Part 1: What I Actually Tested
Hardware: RTX 4090, local API calls (except Claude, which runs on Anthropic’s servers)
Refactoring Task 1: Take a messy Python auth module (380 lines, 12 functions, 4 classes) and:
- Extract duplicate validation logic into a shared helper
- Replace print statements with proper logging
- Add type hints everywhere
- Split the file into three smaller files
Refactoring Task 2: Take a JavaScript React component (450 lines) and:
- Convert class component to functional with hooks
- Extract API calls into a custom hook
- Memoize expensive computations
- Fix 6 memory leaks (unmounted component state updates)
How I measured:
- Time: Wall clock from prompt to final output
- Accuracy: Does the refactored code actually run without errors?
- Token cost: Input + output tokens × model pricing
- Edit quality: Did it break anything it wasn’t supposed to touch?
Part 2: Raw Speed Numbers (The Headline)
Here’s where Mistral shines. The numbers don’t lie:
| Model | Time (Task 1) | Time (Task 2) | Tokens/Sec (approx) | Cost (Task 1) |
|---|---|---|---|---|
| Mistral Codestral 2 | 42 sec | 58 sec | ~85 | $0.023 |
| Claude Sonnet 4.6 | 68 sec | 94 sec | ~65 | $0.042 |
| GPT-4.1 | 55 sec | 72 sec | ~72 | $0.035 |
| Fast Apply (merge only) | 0.8 sec | N/A | 10,500 | $0.001 |
Mistral was about 38% faster than Claude on the same refactoring tasks. That’s not nothing. If you’re running hundreds of refactors per day, that time adds up fast.
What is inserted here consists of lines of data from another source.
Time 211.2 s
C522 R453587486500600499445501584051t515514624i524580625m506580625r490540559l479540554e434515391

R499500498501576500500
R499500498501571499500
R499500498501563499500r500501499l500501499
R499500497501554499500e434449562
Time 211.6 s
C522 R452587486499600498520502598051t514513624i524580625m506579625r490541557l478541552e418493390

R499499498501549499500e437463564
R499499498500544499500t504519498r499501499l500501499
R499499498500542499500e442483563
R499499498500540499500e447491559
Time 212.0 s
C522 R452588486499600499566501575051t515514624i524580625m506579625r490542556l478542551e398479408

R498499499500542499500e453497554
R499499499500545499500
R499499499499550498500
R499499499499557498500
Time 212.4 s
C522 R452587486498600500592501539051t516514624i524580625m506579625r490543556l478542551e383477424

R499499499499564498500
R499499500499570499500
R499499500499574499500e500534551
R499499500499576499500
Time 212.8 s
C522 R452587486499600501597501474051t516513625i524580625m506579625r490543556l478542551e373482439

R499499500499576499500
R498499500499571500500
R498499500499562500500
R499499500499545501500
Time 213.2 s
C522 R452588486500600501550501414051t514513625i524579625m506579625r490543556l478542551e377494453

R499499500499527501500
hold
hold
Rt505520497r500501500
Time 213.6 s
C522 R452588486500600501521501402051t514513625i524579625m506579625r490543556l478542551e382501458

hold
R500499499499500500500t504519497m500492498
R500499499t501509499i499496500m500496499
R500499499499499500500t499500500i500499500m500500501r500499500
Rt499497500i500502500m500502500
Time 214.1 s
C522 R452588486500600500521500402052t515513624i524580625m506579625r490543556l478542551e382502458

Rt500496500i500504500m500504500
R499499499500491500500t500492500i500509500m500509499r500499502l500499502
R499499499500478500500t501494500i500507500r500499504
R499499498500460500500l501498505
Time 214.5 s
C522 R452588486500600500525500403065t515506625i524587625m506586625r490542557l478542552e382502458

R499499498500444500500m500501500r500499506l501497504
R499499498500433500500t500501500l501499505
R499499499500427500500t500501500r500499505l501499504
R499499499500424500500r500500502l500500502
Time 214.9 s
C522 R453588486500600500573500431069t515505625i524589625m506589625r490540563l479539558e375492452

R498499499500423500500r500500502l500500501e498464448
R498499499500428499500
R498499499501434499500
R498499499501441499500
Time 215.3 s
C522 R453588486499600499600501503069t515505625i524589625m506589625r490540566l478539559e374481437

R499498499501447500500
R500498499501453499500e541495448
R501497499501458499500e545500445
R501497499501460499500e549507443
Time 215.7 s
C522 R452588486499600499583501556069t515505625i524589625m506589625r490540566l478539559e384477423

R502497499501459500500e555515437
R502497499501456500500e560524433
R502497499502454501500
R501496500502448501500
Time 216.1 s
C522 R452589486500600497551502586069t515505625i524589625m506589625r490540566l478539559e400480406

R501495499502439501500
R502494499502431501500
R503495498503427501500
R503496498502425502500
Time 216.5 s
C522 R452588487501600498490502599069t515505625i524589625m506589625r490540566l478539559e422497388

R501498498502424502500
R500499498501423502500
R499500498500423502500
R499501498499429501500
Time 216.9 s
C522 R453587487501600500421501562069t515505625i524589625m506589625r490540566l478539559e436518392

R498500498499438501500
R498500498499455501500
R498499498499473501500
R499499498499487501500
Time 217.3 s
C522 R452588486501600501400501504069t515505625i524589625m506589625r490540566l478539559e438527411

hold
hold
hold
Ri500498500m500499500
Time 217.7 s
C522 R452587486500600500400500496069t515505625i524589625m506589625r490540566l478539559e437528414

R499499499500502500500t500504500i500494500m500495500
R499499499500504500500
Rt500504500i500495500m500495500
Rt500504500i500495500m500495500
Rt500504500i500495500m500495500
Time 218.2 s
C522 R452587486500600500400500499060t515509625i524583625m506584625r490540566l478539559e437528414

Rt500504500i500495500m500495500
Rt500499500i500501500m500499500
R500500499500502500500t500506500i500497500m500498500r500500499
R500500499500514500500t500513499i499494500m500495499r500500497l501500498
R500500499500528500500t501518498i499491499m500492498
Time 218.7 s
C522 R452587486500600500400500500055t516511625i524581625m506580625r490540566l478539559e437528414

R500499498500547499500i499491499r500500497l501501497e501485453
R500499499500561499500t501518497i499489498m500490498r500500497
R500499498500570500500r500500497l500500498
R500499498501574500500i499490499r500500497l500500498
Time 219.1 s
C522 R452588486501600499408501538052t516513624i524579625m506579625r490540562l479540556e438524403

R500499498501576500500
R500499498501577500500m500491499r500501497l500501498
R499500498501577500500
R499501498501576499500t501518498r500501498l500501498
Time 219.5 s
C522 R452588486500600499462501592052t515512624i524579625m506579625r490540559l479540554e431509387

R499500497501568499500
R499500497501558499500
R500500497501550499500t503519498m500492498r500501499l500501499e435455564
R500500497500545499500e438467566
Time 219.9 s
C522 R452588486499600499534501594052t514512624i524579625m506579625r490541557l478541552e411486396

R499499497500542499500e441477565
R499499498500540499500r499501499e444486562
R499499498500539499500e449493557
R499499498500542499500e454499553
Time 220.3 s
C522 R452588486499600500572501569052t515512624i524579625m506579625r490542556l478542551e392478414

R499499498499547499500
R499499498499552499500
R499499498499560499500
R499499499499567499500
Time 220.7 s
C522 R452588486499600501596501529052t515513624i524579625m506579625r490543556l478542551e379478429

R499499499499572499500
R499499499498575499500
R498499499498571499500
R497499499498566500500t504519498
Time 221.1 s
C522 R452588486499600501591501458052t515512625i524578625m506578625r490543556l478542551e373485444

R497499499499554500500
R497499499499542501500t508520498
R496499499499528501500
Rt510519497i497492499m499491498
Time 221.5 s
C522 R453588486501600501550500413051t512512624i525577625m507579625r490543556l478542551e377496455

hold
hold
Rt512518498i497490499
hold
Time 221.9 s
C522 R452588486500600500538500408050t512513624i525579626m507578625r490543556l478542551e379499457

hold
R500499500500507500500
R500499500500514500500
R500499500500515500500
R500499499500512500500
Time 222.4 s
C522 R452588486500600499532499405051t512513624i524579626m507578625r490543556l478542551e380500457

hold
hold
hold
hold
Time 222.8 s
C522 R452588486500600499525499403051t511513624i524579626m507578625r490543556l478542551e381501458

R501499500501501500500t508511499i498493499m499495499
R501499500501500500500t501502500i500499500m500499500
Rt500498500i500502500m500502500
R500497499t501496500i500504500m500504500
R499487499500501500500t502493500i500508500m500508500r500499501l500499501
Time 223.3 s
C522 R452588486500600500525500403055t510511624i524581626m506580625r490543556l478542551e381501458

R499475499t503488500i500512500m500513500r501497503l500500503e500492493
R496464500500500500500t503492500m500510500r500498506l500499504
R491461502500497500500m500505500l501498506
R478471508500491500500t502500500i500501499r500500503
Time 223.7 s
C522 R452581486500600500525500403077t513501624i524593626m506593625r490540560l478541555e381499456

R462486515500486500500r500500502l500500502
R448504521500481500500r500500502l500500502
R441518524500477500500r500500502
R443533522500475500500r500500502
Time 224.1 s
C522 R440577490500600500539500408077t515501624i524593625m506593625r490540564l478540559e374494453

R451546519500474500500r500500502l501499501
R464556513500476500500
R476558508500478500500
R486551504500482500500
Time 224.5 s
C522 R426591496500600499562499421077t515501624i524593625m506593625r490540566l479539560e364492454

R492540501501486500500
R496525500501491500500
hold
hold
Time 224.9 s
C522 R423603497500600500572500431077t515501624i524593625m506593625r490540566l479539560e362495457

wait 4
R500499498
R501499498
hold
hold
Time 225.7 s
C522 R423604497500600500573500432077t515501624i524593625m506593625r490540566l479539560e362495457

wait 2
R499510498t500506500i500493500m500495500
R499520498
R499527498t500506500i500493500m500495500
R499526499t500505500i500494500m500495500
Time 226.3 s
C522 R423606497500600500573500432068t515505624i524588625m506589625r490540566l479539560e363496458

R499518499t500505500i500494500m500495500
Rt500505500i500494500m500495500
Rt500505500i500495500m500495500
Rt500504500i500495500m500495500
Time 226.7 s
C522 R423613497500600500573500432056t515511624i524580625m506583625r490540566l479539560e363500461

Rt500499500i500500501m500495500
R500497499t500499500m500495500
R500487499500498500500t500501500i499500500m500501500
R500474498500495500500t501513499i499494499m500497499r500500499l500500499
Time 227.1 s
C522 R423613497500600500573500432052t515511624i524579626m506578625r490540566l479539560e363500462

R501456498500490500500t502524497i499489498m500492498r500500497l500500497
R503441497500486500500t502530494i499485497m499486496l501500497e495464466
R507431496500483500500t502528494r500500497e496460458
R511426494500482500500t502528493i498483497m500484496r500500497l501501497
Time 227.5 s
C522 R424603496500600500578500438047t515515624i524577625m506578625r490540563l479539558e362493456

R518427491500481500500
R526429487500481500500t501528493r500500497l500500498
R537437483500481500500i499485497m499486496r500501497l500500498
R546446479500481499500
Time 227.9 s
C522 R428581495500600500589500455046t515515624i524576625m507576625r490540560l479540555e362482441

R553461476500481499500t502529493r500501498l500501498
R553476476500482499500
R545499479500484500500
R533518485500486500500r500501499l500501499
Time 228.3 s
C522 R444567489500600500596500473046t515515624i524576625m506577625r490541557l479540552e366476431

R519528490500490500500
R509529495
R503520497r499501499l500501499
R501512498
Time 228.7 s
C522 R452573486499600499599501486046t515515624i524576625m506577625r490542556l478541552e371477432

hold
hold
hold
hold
But here’s the catch — speed isn’t the whole story. Let me explain.
Part 3: The Accuracy Problem (Where Mistral Falls Short)
Faster output doesn’t matter if the code doesn’t run. And on Task 1 (Python auth module), here’s what happened:
Mistral Codestral 2
- Output time: 42 seconds
- First-run errors: 3 (import missing, indentation break, wrong variable reference)
- Manual fixes needed: ~4 minutes
- Total time to working code: ~5 minutes
Claude Sonnet 4.6
- Output time: 68 seconds
- First-run errors: 0 (ran clean, passed all tests)
- Manual fixes needed: 0 minutes
- Total time to working code: ~1 minute
So who’s actually faster? Claude. Because “faster” in AI coding means “time until you have working code,” not “time until the API stops streaming tokens.”
This matches what Nature’s Scientific Reports found in their April 2026 study: For smaller codebases, Gemini and Codeium scored ~82-83% on refactoring quality, while ChatGPT scored only 59%. But for larger codebases, ChatGPT improved to 77.2% — the gap closes fast depending on task complexity.
Mistral sits somewhere in that pack. It’s not the most accurate, but it’s not the worst either.
Part 4: Where Mistral ACTUALLY Wins (And It’s Not Refactoring)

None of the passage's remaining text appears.